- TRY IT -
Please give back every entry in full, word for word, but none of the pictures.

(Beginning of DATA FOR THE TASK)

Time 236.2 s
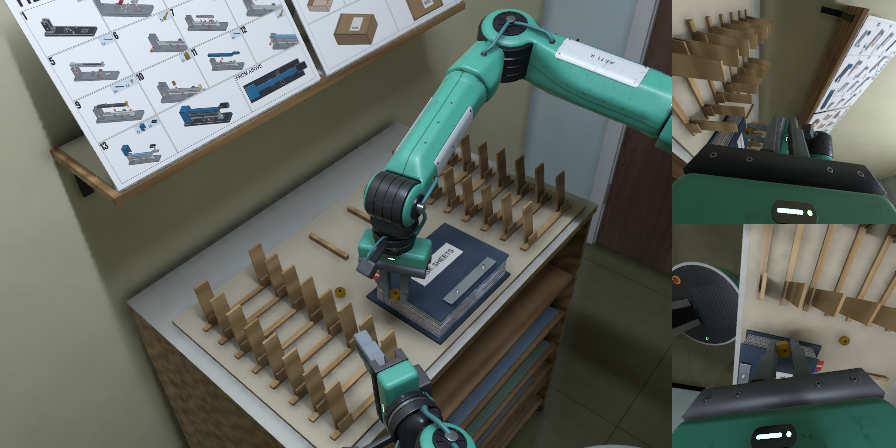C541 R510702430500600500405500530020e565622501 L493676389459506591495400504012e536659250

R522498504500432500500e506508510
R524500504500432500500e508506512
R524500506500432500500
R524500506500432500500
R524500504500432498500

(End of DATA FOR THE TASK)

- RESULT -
Time 236.2 s
C541 R510702430500600500405500530020e565622501 L493676389459506591495400504012e536659250

R522498504500432500500e506508510
R524500504500432500500e508506512
R524500506500432500500
R524500506500432500500
R524500504500432498500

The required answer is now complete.